На этот раз в усадьбе светилось множество окон, и, стоило ему показаться из лесу, широкие двойные двери распахнулись: Нечая ждали и вышли встречать. Сам Туча Ярославич, с факелом в руке, бодро сбежал по широким ступеням, за ним спешили его гости и несколько дворовых мужиков.
– Да ты не ранен ли, братец? – чуть ли не участливо спросил он Нечая, подойдя вплотную и осветив его лицо огнем.
– Не, запыхался, – скривился Нечай.
– А что это ты вдруг запыхался? Убегал от кого?
– К тебе поспешал, – хмыкнул Нечай.
– А… похвально, – кивнул боярин, – а топор зачем прихватил? От оборотня отбиваться?
Нечай поднялся на ноги – смотреть на Тучу Ярославича снизу верх ему не нравилось. Впрочем, боярин был его заметно выше.
– Да с ним как-то повеселей.
– А… ну-ну. Выпить хочешь?
Нечай покачал головой. Выпить, конечно, не помешало бы, хотя бы для храбрости, но и заплутать в лесу по пьяной лавочке он не собирался. И потом… В лесу пряталась опасность: явная, ощутимая и реальная. И встретить эту опасность, едва держась на ногах, Нечай не желал.
– Как знаешь, конечно. Я подумал тут и решил: егеря поближе к тебе пойдут, по лесу, не по тропе. А сзади мои други на конях поедут. Если что, быстро нагонят. Не так уж безнадежно твое дело!
Нечай усмехнулся: что оборотень, что рысь, что любое другое существо, отрывающее людям головы, успеет разорвать его на клочки, пока егеря в темноте сообразят, что происходит.
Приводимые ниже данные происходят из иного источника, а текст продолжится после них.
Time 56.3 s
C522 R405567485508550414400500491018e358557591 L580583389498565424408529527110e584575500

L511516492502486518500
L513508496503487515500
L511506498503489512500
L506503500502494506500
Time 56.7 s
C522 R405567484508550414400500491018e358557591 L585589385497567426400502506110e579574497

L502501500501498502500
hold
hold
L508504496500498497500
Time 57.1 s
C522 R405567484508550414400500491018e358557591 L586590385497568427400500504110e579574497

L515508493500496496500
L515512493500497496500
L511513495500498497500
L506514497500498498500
Может, существо это не сумасшедшее и не полезет в ловушку?
– Седлайте коней, – велел Туча Ярославич и глянул на луну, – скоро выходим.
Он оставил Нечая и направился к егерям – раздавать наставления. Нечай сел на землю – дышать все еще было тяжело, и от усталости подрагивали колени. Несмотря на поздний час, в усадьбе, похоже не спал никто. Из людской избы доносились голоса, лаяли и подвывали собаки на псарне, чуя охоту, хлопали двери, туда-сюда сновали дворовые.
При свете факелов, в окружении множества людей страх снова померк. Если в лесу и есть нечто, и это нечто собирается его убить, он так просто этого ему не позволит. Страх и осознание опасности – разные вещи. Силой и ловкостью Нечай мог дать сто очков вперед любому жителю Рядка: и разбойничье прошлое, и тяжкий труд, свернувший его мышцы крепкими узлами, сделали свое дело. Так чего ему боятся? Имея топор в руках, всегда можно одолеть зверя. Если это, конечно, зверь…
Туча Ярославич отдавал последние распоряжения, шептался с «гостями», хлопал по плечам егерей, и пристально, с любопытством смотрел на сидящего в стороне Нечая. Решив, что все готово, боярин поманил его пальцем, и Нечай поднялся.
– Ну как? Смотри, не беги. Один останешься – тебя вообще ничто не спасет, – сказал Туча Ярославич, и Нечай ему кивнул – ему неожиданно очень захотелось домой, захотелось покончить с этой охотой поскорее.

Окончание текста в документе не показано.